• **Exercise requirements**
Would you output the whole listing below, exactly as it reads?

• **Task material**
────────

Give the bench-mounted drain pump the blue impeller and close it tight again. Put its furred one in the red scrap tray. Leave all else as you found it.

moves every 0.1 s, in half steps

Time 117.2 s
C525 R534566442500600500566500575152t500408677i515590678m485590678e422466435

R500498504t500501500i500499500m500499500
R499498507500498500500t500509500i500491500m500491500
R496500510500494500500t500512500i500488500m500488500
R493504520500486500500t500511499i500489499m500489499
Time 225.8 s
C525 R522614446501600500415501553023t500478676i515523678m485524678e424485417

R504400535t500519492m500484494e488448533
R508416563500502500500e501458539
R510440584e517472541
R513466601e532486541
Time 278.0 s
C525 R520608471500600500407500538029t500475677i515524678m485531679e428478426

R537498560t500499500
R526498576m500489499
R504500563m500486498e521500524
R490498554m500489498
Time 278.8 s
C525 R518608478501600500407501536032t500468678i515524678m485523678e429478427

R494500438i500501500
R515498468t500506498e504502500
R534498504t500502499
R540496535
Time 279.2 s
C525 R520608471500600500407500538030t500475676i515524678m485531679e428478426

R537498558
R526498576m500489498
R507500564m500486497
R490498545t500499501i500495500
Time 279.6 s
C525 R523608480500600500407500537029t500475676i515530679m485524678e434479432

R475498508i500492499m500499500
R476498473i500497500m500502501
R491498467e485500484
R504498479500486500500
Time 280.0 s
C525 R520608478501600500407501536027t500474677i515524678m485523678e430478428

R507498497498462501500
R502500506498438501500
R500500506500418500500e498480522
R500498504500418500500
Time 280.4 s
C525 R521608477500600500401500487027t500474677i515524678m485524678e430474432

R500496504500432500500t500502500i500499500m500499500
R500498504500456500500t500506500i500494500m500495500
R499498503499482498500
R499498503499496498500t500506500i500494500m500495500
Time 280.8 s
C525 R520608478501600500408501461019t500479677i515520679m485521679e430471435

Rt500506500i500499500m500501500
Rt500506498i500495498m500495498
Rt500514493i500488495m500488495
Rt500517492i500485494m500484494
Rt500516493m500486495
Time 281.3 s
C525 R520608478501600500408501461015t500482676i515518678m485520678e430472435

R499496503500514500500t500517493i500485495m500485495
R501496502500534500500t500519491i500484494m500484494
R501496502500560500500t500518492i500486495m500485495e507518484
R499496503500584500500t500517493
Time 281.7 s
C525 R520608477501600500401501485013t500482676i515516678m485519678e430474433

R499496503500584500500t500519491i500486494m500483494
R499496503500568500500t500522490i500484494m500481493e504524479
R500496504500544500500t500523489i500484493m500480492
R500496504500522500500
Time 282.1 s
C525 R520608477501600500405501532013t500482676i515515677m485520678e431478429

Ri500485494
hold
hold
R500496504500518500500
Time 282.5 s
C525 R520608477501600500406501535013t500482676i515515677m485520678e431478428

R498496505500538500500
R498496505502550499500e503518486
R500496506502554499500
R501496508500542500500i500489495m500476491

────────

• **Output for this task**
Give the bench-mounted drain pump the blue impeller and close it tight again. Put its furred one in the red scrap tray. Leave all else as you found it.

moves every 0.1 s, in half steps

Time 117.2 s
C525 R534566442500600500566500575152t500408677i515590678m485590678e422466435

R500498504t500501500i500499500m500499500
R499498507500498500500t500509500i500491500m500491500
R496500510500494500500t500512500i500488500m500488500
R493504520500486500500t500511499i500489499m500489499
Time 225.8 s
C525 R522614446501600500415501553023t500478676i515523678m485524678e424485417

R504400535t500519492m500484494e488448533
R508416563500502500500e501458539
R510440584e517472541
R513466601e532486541
Time 278.0 s
C525 R520608471500600500407500538029t500475677i515524678m485531679e428478426

R537498560t500499500
R526498576m500489499
R504500563m500486498e521500524
R490498554m500489498
Time 278.8 s
C525 R518608478501600500407501536032t500468678i515524678m485523678e429478427

R494500438i500501500
R515498468t500506498e504502500
R534498504t500502499
R540496535
Time 279.2 s
C525 R520608471500600500407500538030t500475676i515524678m485531679e428478426

R537498558
R526498576m500489498
R507500564m500486497
R490498545t500499501i500495500
Time 279.6 s
C525 R523608480500600500407500537029t500475676i515530679m485524678e434479432

R475498508i500492499m500499500
R476498473i500497500m500502501
R491498467e485500484
R504498479500486500500
Time 280.0 s
C525 R520608478501600500407501536027t500474677i515524678m485523678e430478428

R507498497498462501500
R502500506498438501500
R500500506500418500500e498480522
R500498504500418500500
Time 280.4 s
C525 R521608477500600500401500487027t500474677i515524678m485524678e430474432

R500496504500432500500t500502500i500499500m500499500
R500498504500456500500t500506500i500494500m500495500
R499498503499482498500
R499498503499496498500t500506500i500494500m500495500
Time 280.8 s
C525 R520608478501600500408501461019t500479677i515520679m485521679e430471435

Rt500506500i500499500m500501500
Rt500506498i500495498m500495498
Rt500514493i500488495m500488495
Rt500517492i500485494m500484494
Rt500516493m500486495
Time 281.3 s
C525 R520608478501600500408501461015t500482676i515518678m485520678e430472435

R499496503500514500500t500517493i500485495m500485495
R501496502500534500500t500519491i500484494m500484494
R501496502500560500500t500518492i500486495m500485495e507518484
R499496503500584500500t500517493
Time 281.7 s
C525 R520608477501600500401501485013t500482676i515516678m485519678e430474433

R499496503500584500500t500519491i500486494m500483494
R499496503500568500500t500522490i500484494m500481493e504524479
R500496504500544500500t500523489i500484493m500480492
R500496504500522500500
Time 282.1 s
C525 R520608477501600500405501532013t500482676i515515677m485520678e431478429

Ri500485494
hold
hold
R500496504500518500500
Time 282.5 s
C525 R520608477501600500406501535013t500482676i515515677m485520678e431478428

R498496505500538500500
R498496505502550499500e503518486
R500496506502554499500
R501496508500542500500i500489495m500476491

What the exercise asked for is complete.